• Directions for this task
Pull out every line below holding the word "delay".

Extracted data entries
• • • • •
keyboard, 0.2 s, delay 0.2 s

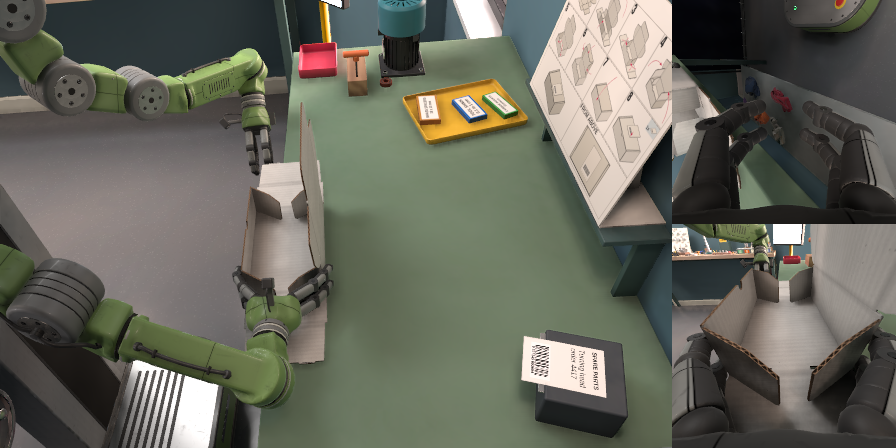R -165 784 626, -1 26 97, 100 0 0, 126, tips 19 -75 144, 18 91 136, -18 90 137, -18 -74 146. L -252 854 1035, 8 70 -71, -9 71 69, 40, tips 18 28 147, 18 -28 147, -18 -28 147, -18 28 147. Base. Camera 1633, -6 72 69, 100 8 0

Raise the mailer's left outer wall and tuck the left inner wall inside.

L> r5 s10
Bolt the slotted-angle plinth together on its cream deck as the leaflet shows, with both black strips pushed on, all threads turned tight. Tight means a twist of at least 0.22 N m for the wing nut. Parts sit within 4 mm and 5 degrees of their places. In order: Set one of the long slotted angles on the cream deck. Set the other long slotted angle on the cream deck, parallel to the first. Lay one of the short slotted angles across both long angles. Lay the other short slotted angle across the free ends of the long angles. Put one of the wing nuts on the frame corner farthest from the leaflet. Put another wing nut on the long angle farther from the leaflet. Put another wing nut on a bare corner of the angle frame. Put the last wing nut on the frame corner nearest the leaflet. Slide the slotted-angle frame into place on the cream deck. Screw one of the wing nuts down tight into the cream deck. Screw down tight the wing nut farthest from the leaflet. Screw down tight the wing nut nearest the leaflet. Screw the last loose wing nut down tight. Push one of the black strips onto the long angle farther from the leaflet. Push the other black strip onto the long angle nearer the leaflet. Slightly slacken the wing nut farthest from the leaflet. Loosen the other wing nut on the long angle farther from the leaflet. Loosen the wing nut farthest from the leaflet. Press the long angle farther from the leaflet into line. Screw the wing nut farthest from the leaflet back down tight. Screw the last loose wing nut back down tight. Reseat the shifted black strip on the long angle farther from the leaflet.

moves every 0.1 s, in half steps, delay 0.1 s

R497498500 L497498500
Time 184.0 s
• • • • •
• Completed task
keyboard, 0.2 s, delay 0.2 s
moves every 0.1 s, in half steps, delay 0.1 s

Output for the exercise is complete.